Presque toutes les illustrations du livre sont imprégnées de cette sensation de joie dans l'étrange étrangeté du monde naturel. Oui, cela comprend le croquis de Rafflesia arnoldii, le cadavre de lis, la plus grande et probablement la plus odorante des fleurs de la planète. Ses pétales sont roses («la couleur de la viande avariée», écrit Hallé), et son odeur est de rang, une «odeur pestilentielle» évoquant «des toilettes bouchées ou une grève du ramasseur d'ordures au milieu du mois d'août». le dessin ne semble pas confus. Ils sourient. L'un d'eux passe même sa main autour de la branche, comme s'il tapotait un copain sur son épaule. Dans une autre image, une femme serre la gousse de graines gigantesques de Entada gigas, une vigne centrafricaine qui pourrait être la plus longue plante du monde. Les cosses atteignent environ 6 mètres, mais personne n’a été capable de mesurer les vignes, écrit Hallé, car elles sont difficiles à atteindre. La nature est puante, mystérieuse et évasive, et les figures de ses dessins y sont totalement.
Ces chiffres offrent certes un sens de l’échelle, mais semblent également rappeler aux lecteurs que des sites tels que la grande fougère arboricole africaine (Cyathea manniana) valent la peine d'être admirées. Quiconque en rencontre un serait bien inspiré de faire ce que fait le petit personnage de Hallé: observez les plantes ressemblant à des palmiers qui ont poussé en grappes épaisses depuis des centaines de millions d'années et ont vu les dinosaures vont et viennent.

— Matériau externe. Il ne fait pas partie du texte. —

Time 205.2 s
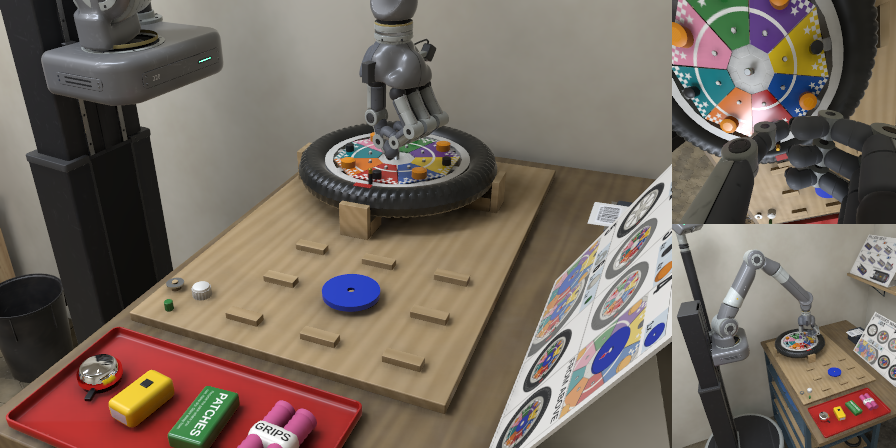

Le livre n'est pas une liste de contrôle exhaustive de la flore ou de la faune d'une région, il ne regroupe pas non plus tout ce que les scientifiques savent sur une plante particulière. Il s’agit plutôt d’une lettre d’amour tendrement illustrée à des spécimens que la plupart des gens ne verront jamais en dehors des murs de verre d’un conservatoire, ainsi qu’aux images, aux odeurs et aux sons qui flanquent les troncs, les tiges et les pétales. S'il y a une thèse, c'est que la nature est merveilleuse et bizarre, et nous sommes extrêmement chanceux de vivre à ses côtés.